At that, what gives the novel, like its predecessors, power and resonance, is Marti herself, trying to raise two teen-agers in a memory-haunted house, and finding common cause with friends both black and white. Avenging her husband's death won't bring him back, but it could be a way of restarting her own life. There is, refreshingly, not a stereotype in view.

Karen Kijewski, the ex-bartender who writes about a Sacramento private eye named Kat Colorado, in ALLEY KAT BLUES (Doubleday: $22.95; 342 pp.) has her commuting to Las Vegas. There her longtime boy friend is a homicide detective, presently trying to find and stop a serial killer of young prostitutes.

The novel is a curious work. Kat is not quite so side-of-the-mouth wisecracky as is her custom, and the cracks seem oddly pro forma. The story is as much about the boyfriend's obsession over the crimes, and about his infidelity, of sorts, to Kat. But the story is also concerned--obsessed, even--with the role of women within the Mormon faith, a voiceless servitude about which Kat, via Kijewski, has nothing favorable to say.

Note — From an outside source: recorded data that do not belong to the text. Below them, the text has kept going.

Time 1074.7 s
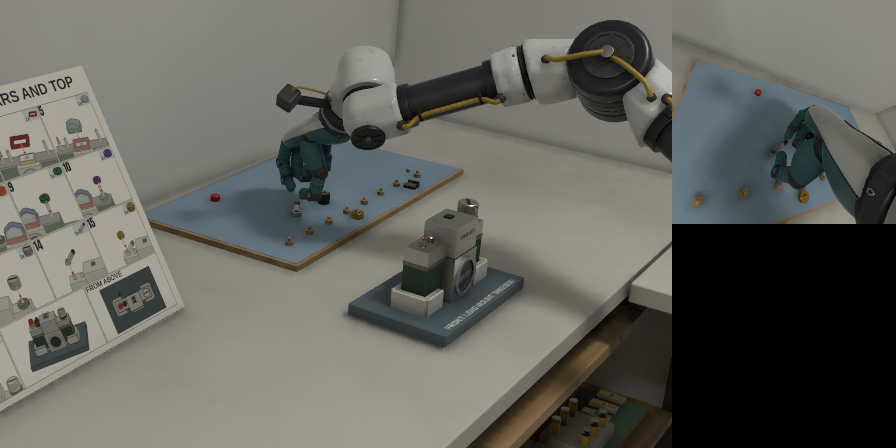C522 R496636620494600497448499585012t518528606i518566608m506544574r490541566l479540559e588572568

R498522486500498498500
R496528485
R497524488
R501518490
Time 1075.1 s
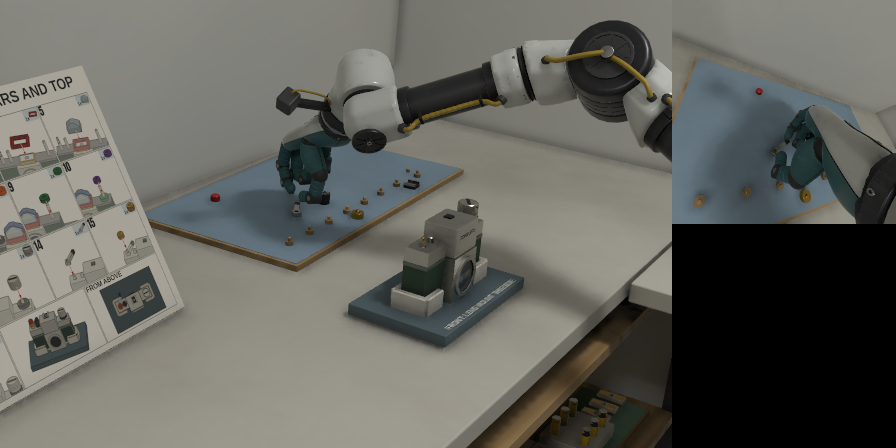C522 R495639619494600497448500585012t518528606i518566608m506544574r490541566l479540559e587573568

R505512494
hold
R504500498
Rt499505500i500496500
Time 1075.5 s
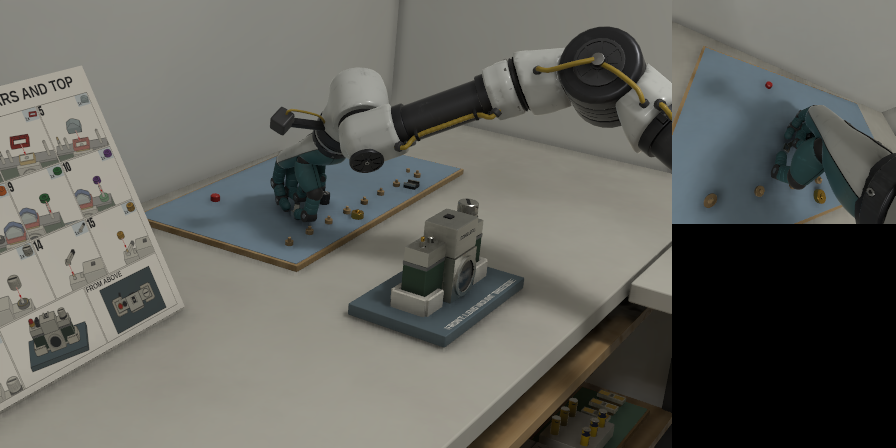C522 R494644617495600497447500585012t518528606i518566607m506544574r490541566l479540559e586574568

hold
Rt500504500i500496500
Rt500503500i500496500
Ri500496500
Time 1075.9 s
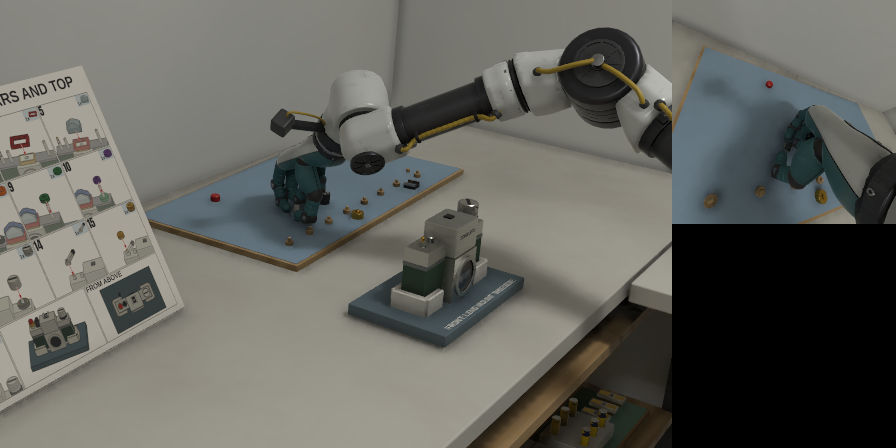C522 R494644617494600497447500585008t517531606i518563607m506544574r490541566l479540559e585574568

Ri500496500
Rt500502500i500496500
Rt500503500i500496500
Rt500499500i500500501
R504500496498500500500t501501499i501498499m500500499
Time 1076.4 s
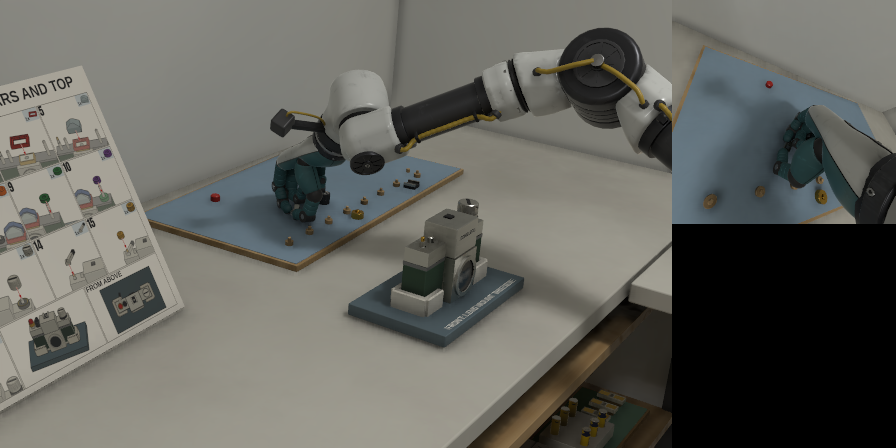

The author creates a complicated and vivid nondenominational villainess. The male villains are less complicated, not quite as vivid but thoroughly nasty hypocrites. Kijewski's ambitious novel savages Las Vegas which, as usual, retains its lurid fascination, and there is fascination as well in the author's theological anger.

Sharyn McCrumb is alternately very serious and very funny and it is sometimes bemusing to think that the author of "Bimbos of the Death Star" also wrote "She Walks These Hills" and other evocative stories of Appalachia. Even within her series on the forensic anthropologist Elizabeth MacPherson, the McCrumb tone varies.

In IF I'D KILLED HIM WHEN I MET HIM . . . (Ballatine Books: $20; 320 pp.) McCrumb is by some legerdemain both dead serious and very lively. Her heroine, reconsidering her life because her Scots husband has evidently been lost at sea, is doing some investigating for her brother's law firm. One client is a woman accused of murdering her abusive ex-husband and his new young wife; another client is a woman under suspicion of poisoning her bigamist preacher husband.

The title is the forepart of a battered and imprisoned wife's comment, which says in full, "If I'd killed him when I met him, I'd be out of prison by now." As a frontispiece McCrumb uses a quote from Dickens: Don't suppose, he said, "that I ever write merely to amuse, or without an object."